Existem também grupos de alunos com suas professoras que, quando param para
ouvir as explicações da mestra, juntam-se como formigas no açúcar, ocupando até
espaços mais largos, nos obrigando a mudar o traçado de nossa caminhada e,
pedindo licença, passarmos pelo cantinho.
De uns tempos
para cá resolvi aumentar o percurso, passando a dar 10 voltas que, pelos meus
cálculos, deveriam levar 1 hora e 15 minutos, mas, ao invés disto, passei a
gastar 1 hora e 20 minutos. Nada mais lógico, pois, aumentando o percurso e o
tempo, as chances de encontrar idosos em lugares estreitos e crianças em
qualquer lugar, aumentam consideravelmente.
Mas, na caminhada
de hoje, aconteceu algo inusitado.
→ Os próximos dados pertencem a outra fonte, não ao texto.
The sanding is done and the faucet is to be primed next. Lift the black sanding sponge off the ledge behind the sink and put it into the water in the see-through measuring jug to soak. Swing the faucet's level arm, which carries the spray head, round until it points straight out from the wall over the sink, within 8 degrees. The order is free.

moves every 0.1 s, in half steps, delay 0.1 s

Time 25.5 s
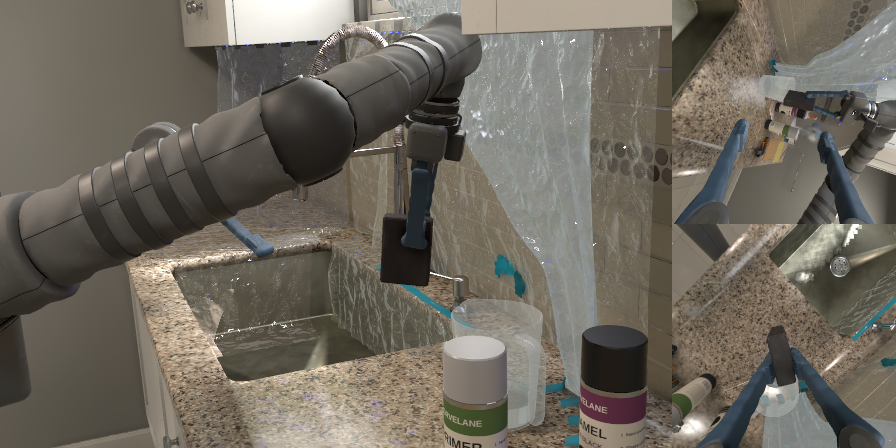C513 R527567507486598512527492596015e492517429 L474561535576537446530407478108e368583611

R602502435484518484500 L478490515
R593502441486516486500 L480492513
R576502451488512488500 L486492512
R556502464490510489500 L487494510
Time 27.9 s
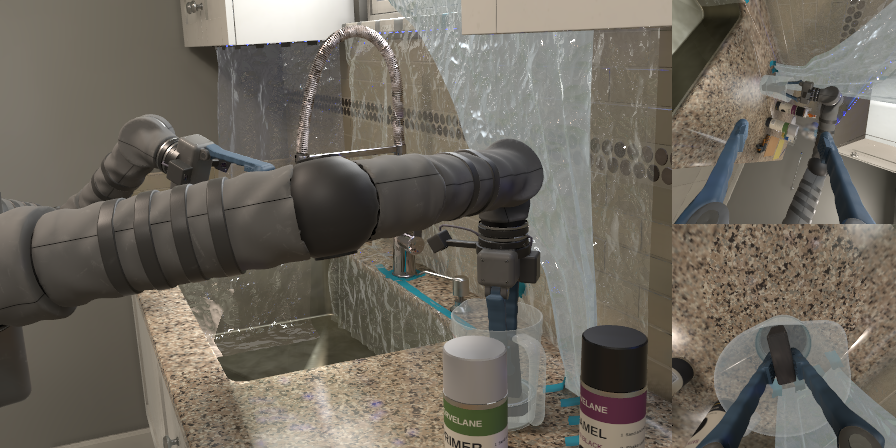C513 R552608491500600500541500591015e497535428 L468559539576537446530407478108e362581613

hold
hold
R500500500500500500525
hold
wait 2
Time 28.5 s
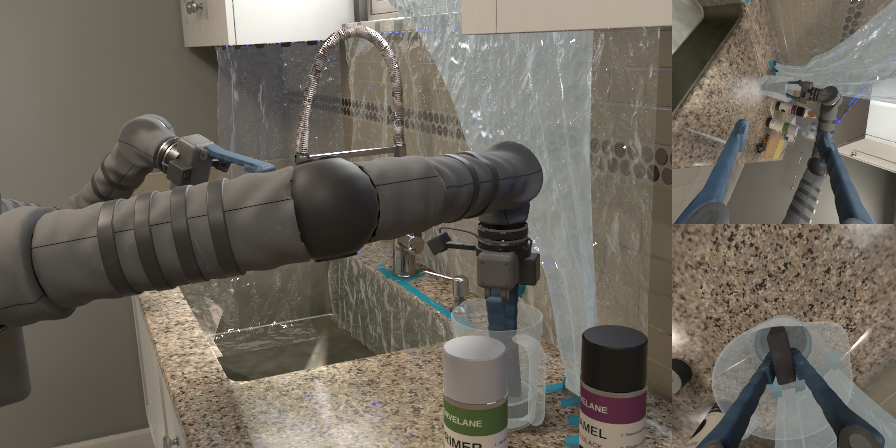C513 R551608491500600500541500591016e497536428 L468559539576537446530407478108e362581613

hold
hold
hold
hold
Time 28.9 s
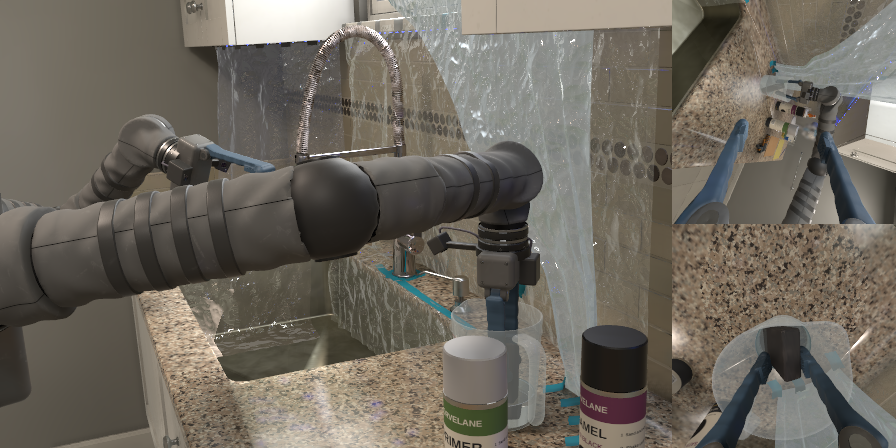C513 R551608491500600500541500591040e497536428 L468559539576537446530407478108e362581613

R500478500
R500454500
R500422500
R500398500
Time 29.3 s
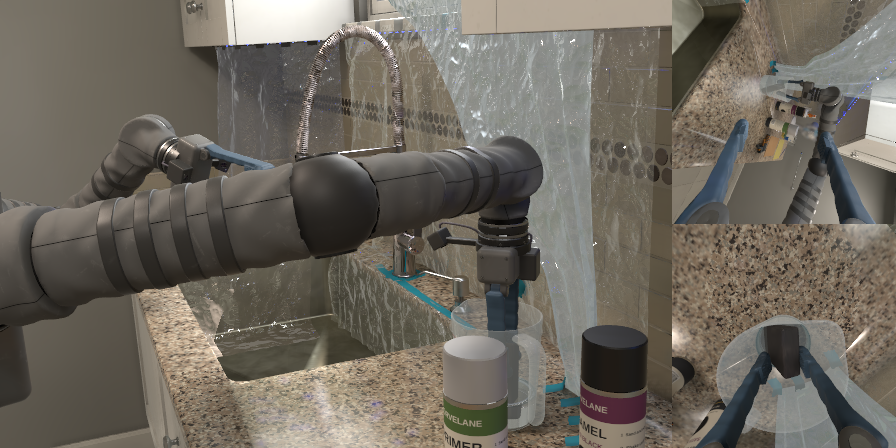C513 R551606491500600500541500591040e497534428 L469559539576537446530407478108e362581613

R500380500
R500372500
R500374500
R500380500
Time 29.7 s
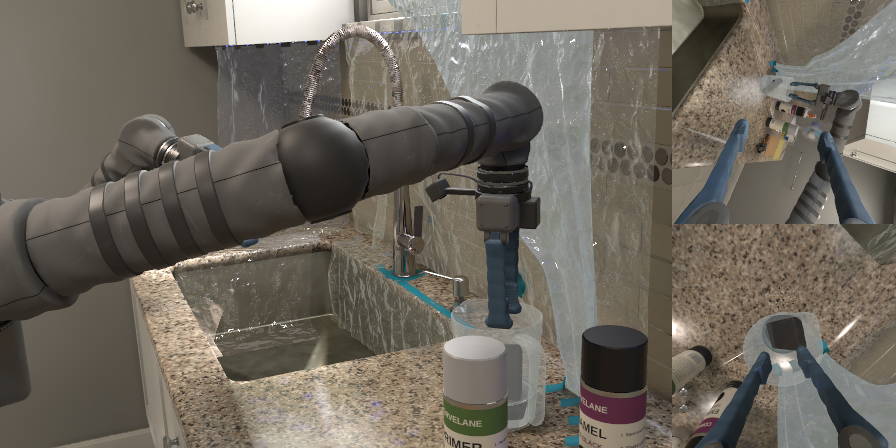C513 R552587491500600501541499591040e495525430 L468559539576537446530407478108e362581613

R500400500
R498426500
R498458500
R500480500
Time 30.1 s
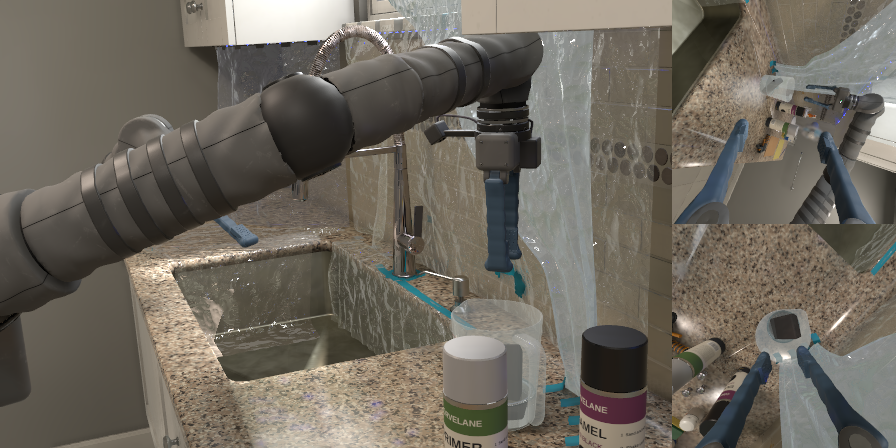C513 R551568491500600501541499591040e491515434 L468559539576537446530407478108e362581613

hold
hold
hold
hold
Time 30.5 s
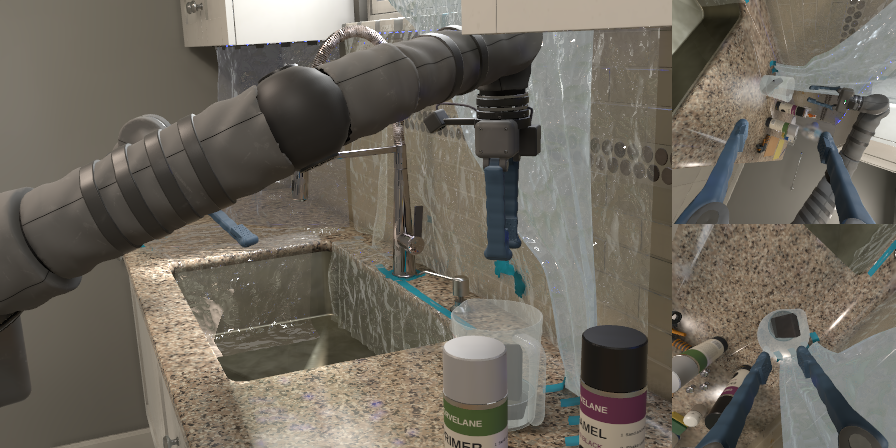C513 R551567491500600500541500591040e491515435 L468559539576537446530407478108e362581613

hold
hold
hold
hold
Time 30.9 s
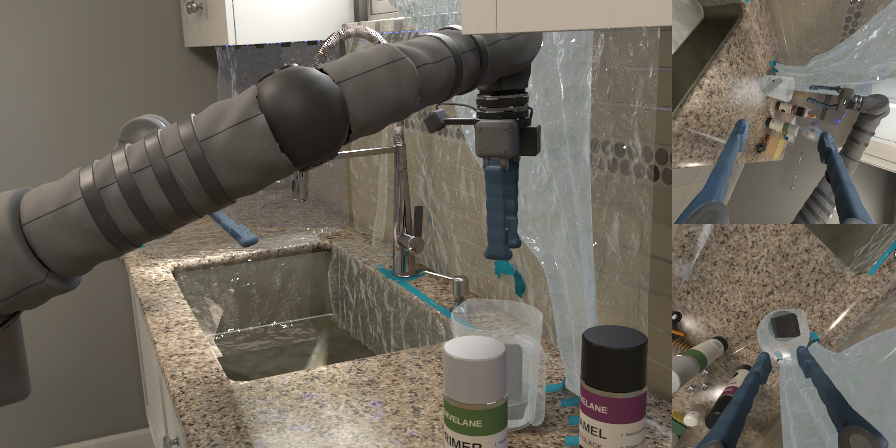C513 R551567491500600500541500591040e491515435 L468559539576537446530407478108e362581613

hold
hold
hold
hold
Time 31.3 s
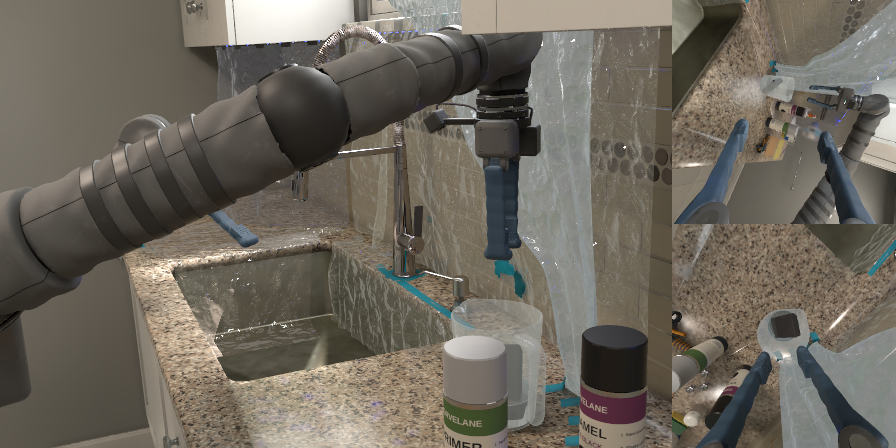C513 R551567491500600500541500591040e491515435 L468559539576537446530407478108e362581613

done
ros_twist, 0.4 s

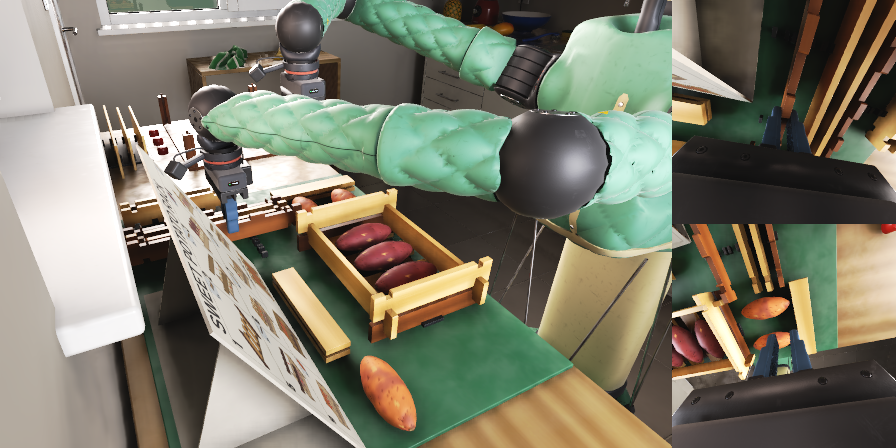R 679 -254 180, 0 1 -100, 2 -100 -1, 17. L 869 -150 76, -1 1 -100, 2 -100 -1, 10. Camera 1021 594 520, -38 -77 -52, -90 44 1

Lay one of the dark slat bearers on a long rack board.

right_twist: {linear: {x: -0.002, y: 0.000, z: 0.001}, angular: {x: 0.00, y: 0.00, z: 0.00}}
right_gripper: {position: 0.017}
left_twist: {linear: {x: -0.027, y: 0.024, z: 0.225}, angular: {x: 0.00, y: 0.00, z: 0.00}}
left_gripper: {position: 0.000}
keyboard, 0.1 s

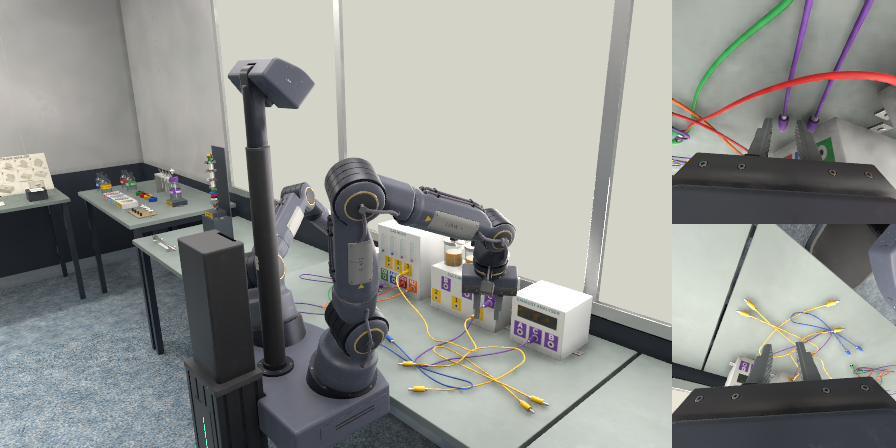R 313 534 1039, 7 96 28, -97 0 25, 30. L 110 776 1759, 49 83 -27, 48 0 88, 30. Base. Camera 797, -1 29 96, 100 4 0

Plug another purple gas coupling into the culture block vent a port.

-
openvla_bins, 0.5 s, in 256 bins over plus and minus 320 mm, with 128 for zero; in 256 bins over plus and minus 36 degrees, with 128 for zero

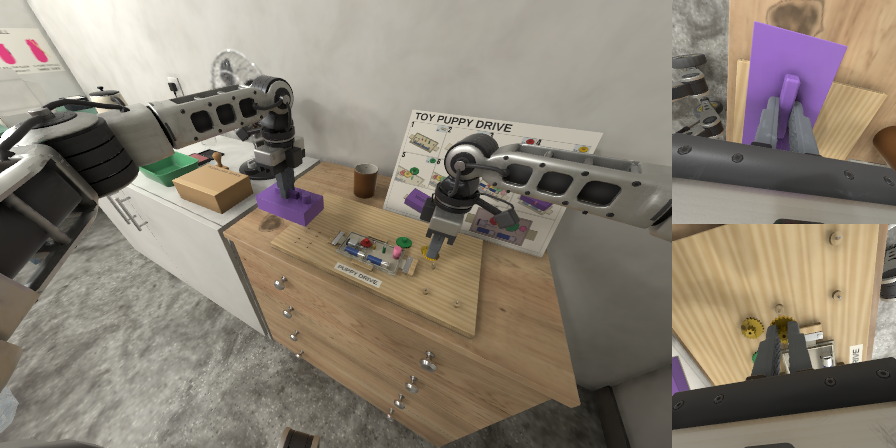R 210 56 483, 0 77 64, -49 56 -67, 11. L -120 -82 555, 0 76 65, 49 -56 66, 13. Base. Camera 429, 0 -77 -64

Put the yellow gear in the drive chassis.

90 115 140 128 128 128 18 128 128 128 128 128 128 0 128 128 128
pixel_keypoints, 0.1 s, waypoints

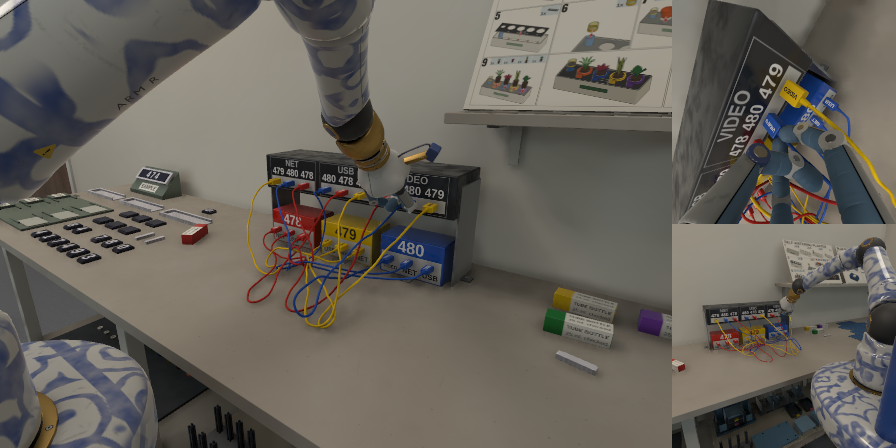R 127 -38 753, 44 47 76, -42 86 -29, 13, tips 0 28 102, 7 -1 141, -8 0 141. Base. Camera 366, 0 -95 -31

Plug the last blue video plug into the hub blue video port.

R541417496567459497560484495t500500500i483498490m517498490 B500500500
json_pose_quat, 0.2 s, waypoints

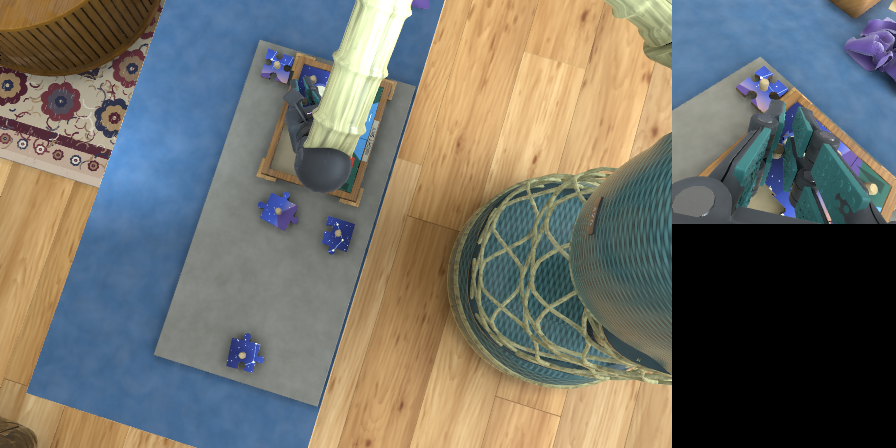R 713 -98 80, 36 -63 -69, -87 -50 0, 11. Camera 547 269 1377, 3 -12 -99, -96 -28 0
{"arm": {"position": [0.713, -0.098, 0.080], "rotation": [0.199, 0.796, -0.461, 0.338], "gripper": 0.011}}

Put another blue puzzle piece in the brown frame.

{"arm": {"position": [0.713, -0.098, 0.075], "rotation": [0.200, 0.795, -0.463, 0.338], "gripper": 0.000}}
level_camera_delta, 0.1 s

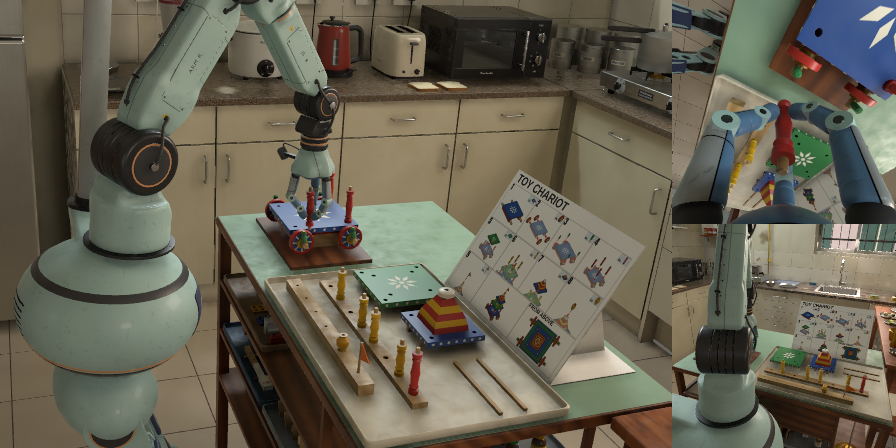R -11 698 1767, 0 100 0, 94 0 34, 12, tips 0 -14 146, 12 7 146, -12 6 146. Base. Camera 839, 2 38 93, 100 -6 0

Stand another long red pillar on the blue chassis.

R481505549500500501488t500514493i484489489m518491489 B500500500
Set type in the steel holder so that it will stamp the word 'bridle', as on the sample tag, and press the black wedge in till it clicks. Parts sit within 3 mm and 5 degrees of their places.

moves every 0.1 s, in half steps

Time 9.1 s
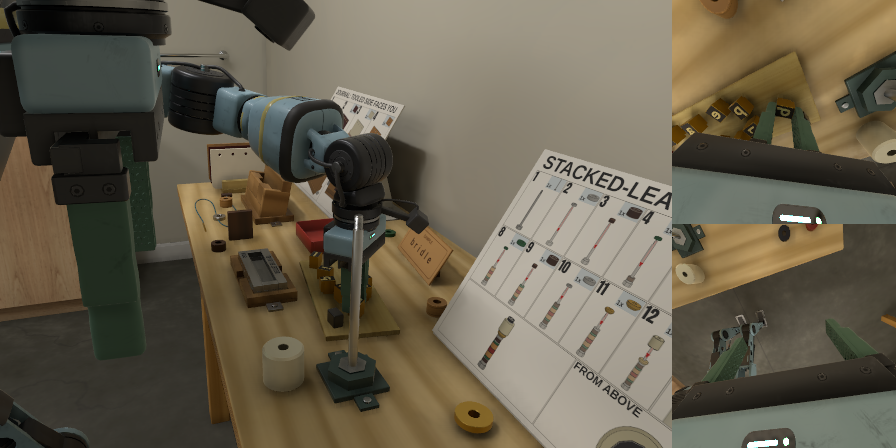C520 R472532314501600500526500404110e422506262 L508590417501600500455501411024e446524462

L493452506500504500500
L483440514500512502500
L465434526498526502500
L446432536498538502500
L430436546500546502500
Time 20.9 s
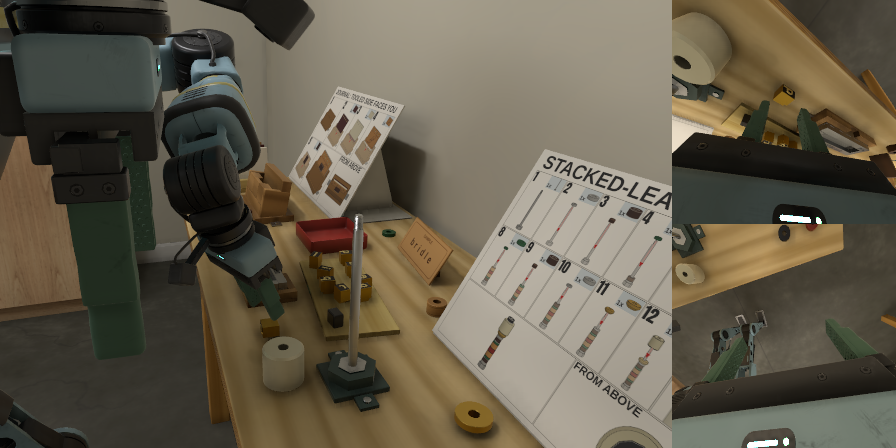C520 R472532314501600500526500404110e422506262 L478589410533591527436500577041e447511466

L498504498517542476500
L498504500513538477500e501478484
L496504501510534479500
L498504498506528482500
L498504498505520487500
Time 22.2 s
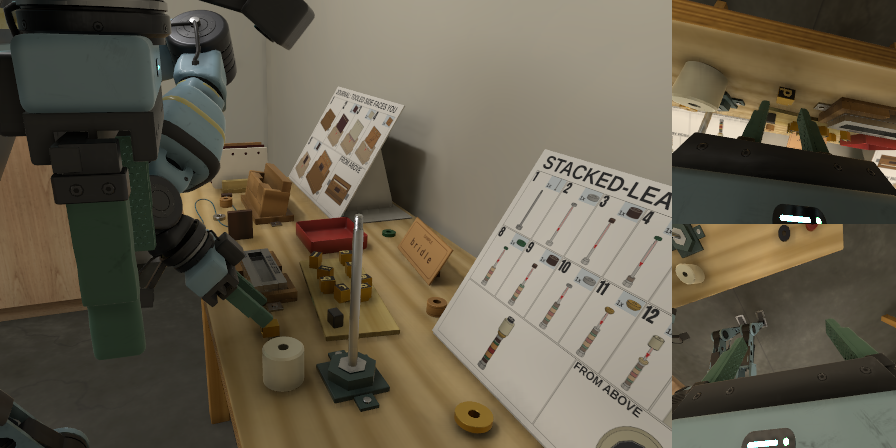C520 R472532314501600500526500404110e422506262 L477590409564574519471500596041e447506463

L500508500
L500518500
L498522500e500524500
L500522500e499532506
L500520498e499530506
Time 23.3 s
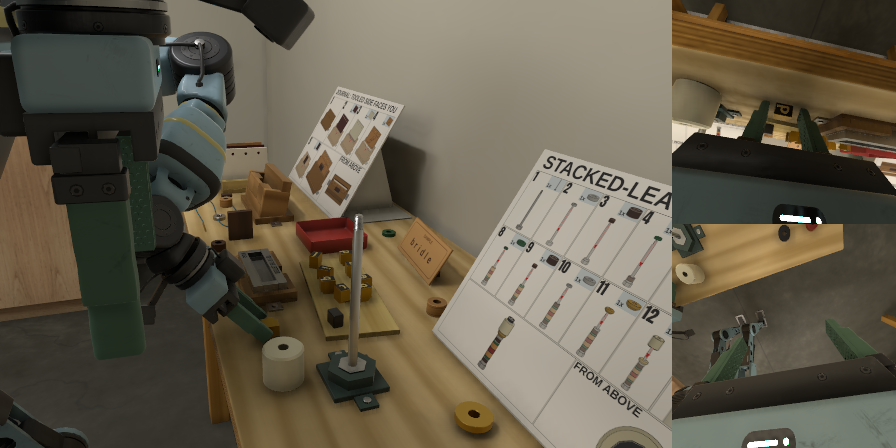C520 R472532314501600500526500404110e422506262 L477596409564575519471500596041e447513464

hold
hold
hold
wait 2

Logo que cheguei notei um movimento maior
que o normal: vários casais de idosos e um punhado de crianças e, lógico, os
atropelos começaram mais cedo.
Ao completar a
quarta volta notei que havia feito o percurso, apesar dos percalços
(desculpem-me o trocadilho), em 30 minutos, isto é, eu tinha caminhado duas
voltas a cada 15 minutos. Resolvi, então, averiguar o que estava acontecendo e
comecei a prestar atenção ao meu ritmo de caminhada - procurei manter o ritmo,
tentando não amolecer e cheguei ao final da 10ª volta em 1 hora e 15 minutos.
Moral da história: hoje, percebi que não são alguns
momentos “perdidos” com idosos, crianças ou outras pessoas quaisquer, que nos
atrapalham na busca de nosso objetivo e sim a nossa vontade de culpar alguém
por nossos fracassos - No máximo bastaria darmos uma corridinha, não é?